Marinepoxy is a good laminating resin because of it's viscosity. I almost exclusively use Marinepoxy. Very low odor of a peanut butter smell. I've had no skin outbreaks and no blush. It's my first choice. My second is S3.
You prolong pot times in various ways. Mixing the product and getting it out of the pot onto a flat surface, ice bathing resin, or refrigerating resin.
I summer build. I'll use medium hardener at 100 degrees ambient air temperature. I'll drop back to a slow hardener for a large layup. I usually buy my epoxy kits with medium hardener but keep a gallon of slow on hand so I can go either way. Don't paint yourself in a box. You don't want to stall your cure times using slow if you don't absolutely need slow.

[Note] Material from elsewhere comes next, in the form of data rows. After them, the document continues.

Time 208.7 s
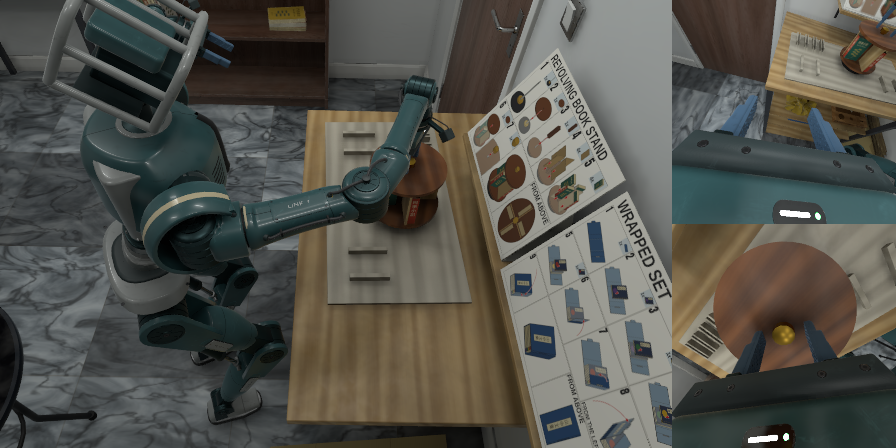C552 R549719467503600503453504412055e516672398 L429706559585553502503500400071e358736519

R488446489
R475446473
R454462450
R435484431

I guess epoxy is the most daunting thing to overcome for a newcomer to boat building but the learning curve is not as steep as some assume it to be.
By the time you edge glue your panels and get your hull stitched, you've mixed enough small batches to learn the curve and progress on to laying glass on a hull.
One key thing I recommend to beginners in the use of fillers is to use measuring spoons and measuring cups to measure filler. The simple reason is that once you find a mix that works for you or whatever the requirement is for the task at hand, it's quickly and easily duplicated on subsequent batches. Eventually it becomes like mama making bisquits. She can't tell you how much of what to mix, she just does it by feel.
I've been doing it a long time and I still use measuring devices from time to time especially if I'm trying to match batches that are visible.